Connecting Health and Care: The Next Phase of Interoperability
March 18, 2016
Categories: Thought Leadership
Interoperability is the current buzzword for our nation’s health IT industry, and for a good reason. Interoperability–true interoperability–is the future of health care. If information is freely and securely shared among care providers it will make doctor’s jobs easier and improve the quality of care for all.
There are a number of roadblocks to interoperability, some of which we’ve discussed on this blog. But today the Centers for Medicare and Medicaid (CMS) are stepping up and leading by example. Acting Administrator of CMS Andy Slavitt and National Coordinator of Health Information Technology Karen DeSalvo recently penned a blog post in which they announced a new initiative to amend the “Interoperability Roadmap”, making connecting health and care for the nation easier for states.
States will now be able to request 90 percent matching funds from CMS to “connect a broader variety of Medicaid providers to a health information exchange.” What that means is care providers, whether they are a hospital, mental health facility, substance abuse treatment center or otherwise, will be interconnected
Previously, alternative care, such as behavioral health, had not been connected to primary care.
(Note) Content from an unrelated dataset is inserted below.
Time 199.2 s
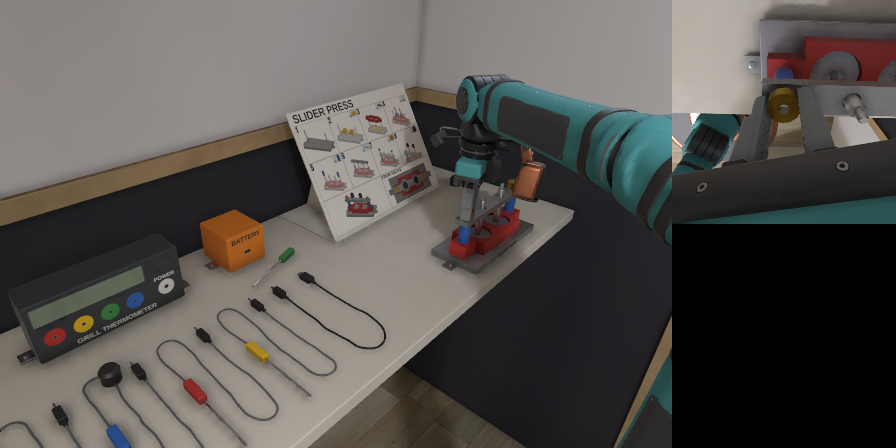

That gap meant that doctors, who may be providing emergency treatment, could not immediately access the full scope of a patient’s medical record. Beyond responding to emergency issues, the gap also made it difficult to track a patient’s adherence to prescribed treatment, which in turn made relapse all the more likely.
CMS’ new initiative will help bridge the gap and encourage the seamless sharing of information. The return on investment is backed by studies. It’s been proven that improving population health – that is, proactive management of an entire population’s collective health – significantly cuts costs. The more preventable hospital visits we avoid through seamlessly managed care, the lower the cost.
Similarly, Slavitt and DeSalvo argue, “This investment should speed the adoption of alternative payment models that focus on the quality rather than the quantity of care provided.” The initiative will help us provide better care to Medicaid patients, pay for it through a better reimbursement model and save money. The incentives to join in on the interoperability initiatives in Medicaid should now heavily outweigh the costs and 90% of the companies that provide EHRs to hospitals have taken the interoperability pledge to show their commitment to Health IT’s future.